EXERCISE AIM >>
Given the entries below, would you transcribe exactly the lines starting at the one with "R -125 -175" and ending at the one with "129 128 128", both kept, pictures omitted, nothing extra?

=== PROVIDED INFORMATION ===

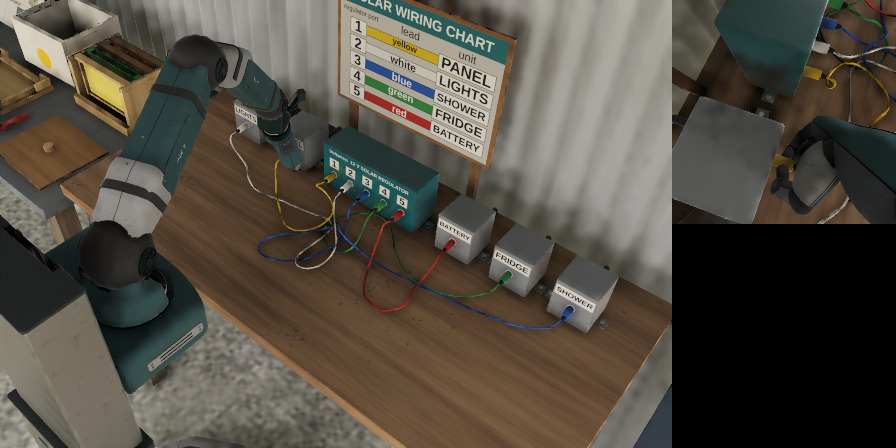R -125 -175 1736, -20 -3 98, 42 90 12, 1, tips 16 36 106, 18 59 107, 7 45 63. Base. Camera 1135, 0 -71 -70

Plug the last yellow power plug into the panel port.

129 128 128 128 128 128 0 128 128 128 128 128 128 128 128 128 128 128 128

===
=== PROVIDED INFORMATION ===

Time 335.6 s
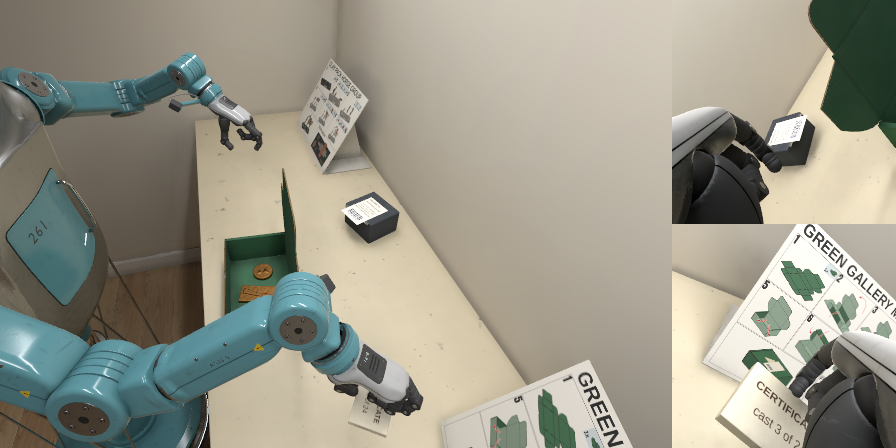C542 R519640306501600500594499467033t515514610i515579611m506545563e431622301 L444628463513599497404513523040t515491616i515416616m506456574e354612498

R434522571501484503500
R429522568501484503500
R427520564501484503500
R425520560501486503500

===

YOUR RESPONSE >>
R -125 -175 1736, -20 -3 98, 42 90 12, 1, tips 16 36 106, 18 59 107, 7 45 63. Base. Camera 1135, 0 -71 -70

Plug the last yellow power plug into the panel port.

129 128 128 128 128 128 0 128 128 128 128 128 128 128 128 128 128 128 128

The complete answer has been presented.